La lettre du 16 novembre conditionne cette notification à deux engagements : les autorités togolaises doivent annoncer la date des élections législatives anticipées avant le 31 décembre et mettre au point des règles du jeu électoral correspondant aux attentes démocratiques européennes. Bruxelles, qui estime avoir fait une concession de taille en ne formulant aucune exigence sur la présidence, se veut ferme sur ces deux points : « On est en plein flagrant délit d’ingérence, mais les autorités togolaises semblent avoir finalement accepté cette idée », indique un proche du dossier.
Reste que le débat sur le cadre électoral est houleux. Les engagements pris vis-à-vis de l’UE prévoient notamment « une reprise ouverte et crédible du dialogue national avec l’opposition » ainsi qu’une « révision du cadre électoral […] acceptable pour toutes les parties ». Or les trois partis de l’opposition radicale – le Comité d’action pour le renouveau de Yawovi Agboyibo, l’Union des forces du changement de Gilchrist Olympio et la Convention démocratique des peuples africains de Léopold Gnininvi – n’ont pas souhaité prendre part aux discussions, au motif que la méthode employée était biaisée. Ils contestent également le contenu de cette réforme. Le projet d’un nouveau code électoral, qui devait être examiné le 22 décembre, a finalement été reporté à une « date ultérieure ». Pour le gouvernement togolais, ce report est une main tendue vers l’opposition, invitée à renouer le dialogue…

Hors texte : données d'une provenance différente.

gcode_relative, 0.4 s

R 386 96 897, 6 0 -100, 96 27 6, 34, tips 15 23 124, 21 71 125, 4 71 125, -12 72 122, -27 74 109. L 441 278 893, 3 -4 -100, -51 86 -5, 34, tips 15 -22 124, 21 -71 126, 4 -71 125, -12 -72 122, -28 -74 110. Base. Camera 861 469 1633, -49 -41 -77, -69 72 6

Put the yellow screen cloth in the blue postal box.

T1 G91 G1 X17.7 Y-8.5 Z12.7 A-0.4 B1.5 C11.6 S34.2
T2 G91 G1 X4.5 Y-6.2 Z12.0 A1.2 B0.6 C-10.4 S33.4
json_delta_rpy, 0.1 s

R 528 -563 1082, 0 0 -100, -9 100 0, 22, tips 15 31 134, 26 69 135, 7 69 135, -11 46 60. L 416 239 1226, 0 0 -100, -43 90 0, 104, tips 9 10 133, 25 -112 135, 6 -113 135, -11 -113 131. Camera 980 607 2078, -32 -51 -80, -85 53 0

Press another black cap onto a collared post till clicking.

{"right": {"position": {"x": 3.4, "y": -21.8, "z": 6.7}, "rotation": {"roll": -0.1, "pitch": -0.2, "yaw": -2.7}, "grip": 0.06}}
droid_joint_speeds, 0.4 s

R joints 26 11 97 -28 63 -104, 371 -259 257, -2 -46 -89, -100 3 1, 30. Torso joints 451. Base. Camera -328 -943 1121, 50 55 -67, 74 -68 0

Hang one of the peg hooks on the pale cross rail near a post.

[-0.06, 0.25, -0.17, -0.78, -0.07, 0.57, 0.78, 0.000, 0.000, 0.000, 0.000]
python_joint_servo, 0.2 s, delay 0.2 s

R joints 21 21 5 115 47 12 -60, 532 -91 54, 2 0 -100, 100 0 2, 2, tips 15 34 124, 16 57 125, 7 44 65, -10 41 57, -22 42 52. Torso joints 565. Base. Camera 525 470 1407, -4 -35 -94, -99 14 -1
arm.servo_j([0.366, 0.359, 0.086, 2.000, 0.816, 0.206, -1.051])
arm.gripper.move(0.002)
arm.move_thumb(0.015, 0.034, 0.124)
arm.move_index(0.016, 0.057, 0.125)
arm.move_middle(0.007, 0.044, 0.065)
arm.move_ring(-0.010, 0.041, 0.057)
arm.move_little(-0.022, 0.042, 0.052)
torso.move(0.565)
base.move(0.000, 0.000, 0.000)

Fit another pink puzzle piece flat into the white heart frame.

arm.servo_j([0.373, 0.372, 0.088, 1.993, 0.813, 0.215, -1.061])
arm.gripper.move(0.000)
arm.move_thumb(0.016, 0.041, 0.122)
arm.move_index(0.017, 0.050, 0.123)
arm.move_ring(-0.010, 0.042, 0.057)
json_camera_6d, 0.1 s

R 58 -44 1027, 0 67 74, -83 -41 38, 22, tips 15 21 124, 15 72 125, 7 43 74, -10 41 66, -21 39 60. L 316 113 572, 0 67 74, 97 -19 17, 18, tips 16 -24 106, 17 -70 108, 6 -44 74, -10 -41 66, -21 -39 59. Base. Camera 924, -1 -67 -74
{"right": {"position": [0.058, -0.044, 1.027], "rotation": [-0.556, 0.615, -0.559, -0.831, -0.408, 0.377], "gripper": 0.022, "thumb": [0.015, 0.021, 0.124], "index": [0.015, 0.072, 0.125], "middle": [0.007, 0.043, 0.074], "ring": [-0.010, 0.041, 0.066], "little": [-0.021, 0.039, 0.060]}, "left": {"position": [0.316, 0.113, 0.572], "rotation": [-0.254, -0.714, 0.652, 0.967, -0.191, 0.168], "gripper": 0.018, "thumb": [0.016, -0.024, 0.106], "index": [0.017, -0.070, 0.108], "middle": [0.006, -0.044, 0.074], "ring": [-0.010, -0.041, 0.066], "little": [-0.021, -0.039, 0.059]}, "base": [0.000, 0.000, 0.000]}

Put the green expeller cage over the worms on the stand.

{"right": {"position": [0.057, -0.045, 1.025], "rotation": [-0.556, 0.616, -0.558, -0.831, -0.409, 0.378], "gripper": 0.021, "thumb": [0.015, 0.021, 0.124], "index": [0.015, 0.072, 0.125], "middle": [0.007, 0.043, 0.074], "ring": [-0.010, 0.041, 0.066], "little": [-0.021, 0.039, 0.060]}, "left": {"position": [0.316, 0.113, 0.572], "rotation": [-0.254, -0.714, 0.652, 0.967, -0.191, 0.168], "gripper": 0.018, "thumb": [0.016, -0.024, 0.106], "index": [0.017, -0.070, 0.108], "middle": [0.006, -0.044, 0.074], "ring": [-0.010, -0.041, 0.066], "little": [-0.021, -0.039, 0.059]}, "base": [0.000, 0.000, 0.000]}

Jusqu’aux derniers jours de 2004, la situation est restée bloquée. La nouvelle Commission européenne, élue avec un mois de retard, se montrait plutôt sensible aux arguments de l’opposition togolaise, tandis que la France optait pour une approche pragmatique. « Il faut faire évoluer la situation du pays coûte que coûte », entendait-on fin décembre au Quai d’Orsay. D’autant que la tension était palpable au Togo. Il ne s’est pas passé un jour sans que la presse locale n’épingle les réticences européennes alors même que le pays considère depuis le début des négociations ces 40 millions d’euros restants comme une véritable bouffée d’oxygène. Le ministère français des Affaires étrangères a maintes fois souligné auprès de Bruxelles que la notification du Fed ne signifiait pas un décaissement immédiat, mais plutôt le gel de cet argent jusqu’à l’organisation des élections. La France est même allée jusqu’à imaginer un mécanisme permettant à Lomé de ne pas perdre 20 millions d’euros supplémentaires. Une option juridique finalement retenue par la Commission européenne à condition, bien sûr, que le Togo « poursuive ses efforts ».